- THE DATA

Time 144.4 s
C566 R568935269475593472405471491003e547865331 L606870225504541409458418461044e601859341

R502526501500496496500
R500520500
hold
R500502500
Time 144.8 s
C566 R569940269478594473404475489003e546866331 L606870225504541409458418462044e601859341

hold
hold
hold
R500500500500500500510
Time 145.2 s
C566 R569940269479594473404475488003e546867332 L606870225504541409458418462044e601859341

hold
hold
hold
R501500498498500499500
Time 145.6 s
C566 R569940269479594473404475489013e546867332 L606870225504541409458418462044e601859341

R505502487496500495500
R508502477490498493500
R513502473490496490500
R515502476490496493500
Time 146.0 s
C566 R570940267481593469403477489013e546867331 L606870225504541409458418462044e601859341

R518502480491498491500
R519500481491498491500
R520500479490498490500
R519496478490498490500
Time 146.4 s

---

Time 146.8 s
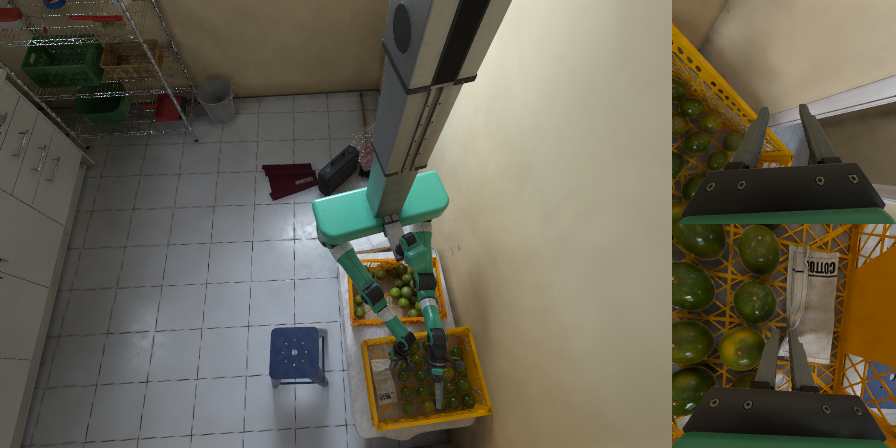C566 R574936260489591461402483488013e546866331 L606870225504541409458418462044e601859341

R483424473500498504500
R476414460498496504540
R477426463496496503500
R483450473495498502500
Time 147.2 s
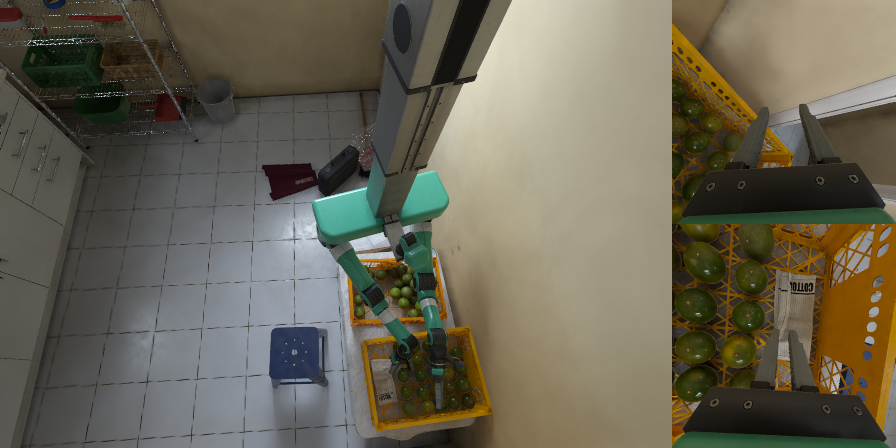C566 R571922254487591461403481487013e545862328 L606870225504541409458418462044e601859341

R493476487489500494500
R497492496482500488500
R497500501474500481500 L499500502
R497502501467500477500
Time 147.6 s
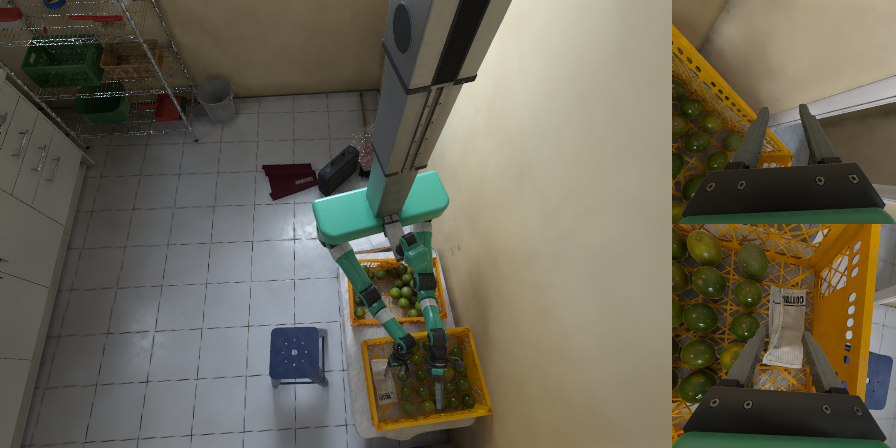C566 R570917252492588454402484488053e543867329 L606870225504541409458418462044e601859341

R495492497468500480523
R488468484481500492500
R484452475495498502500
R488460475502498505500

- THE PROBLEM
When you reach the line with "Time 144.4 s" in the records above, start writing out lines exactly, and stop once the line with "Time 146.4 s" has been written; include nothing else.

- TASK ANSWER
Time 144.4 s
C566 R568935269475593472405471491003e547865331 L606870225504541409458418461044e601859341

R502526501500496496500
R500520500
hold
R500502500
Time 144.8 s
C566 R569940269478594473404475489003e546866331 L606870225504541409458418462044e601859341

hold
hold
hold
R500500500500500500510
Time 145.2 s
C566 R569940269479594473404475488003e546867332 L606870225504541409458418462044e601859341

hold
hold
hold
R501500498498500499500
Time 145.6 s
C566 R569940269479594473404475489013e546867332 L606870225504541409458418462044e601859341

R505502487496500495500
R508502477490498493500
R513502473490496490500
R515502476490496493500
Time 146.0 s
C566 R570940267481593469403477489013e546867331 L606870225504541409458418462044e601859341

R518502480491498491500
R519500481491498491500
R520500479490498490500
R519496478490498490500
Time 146.4 s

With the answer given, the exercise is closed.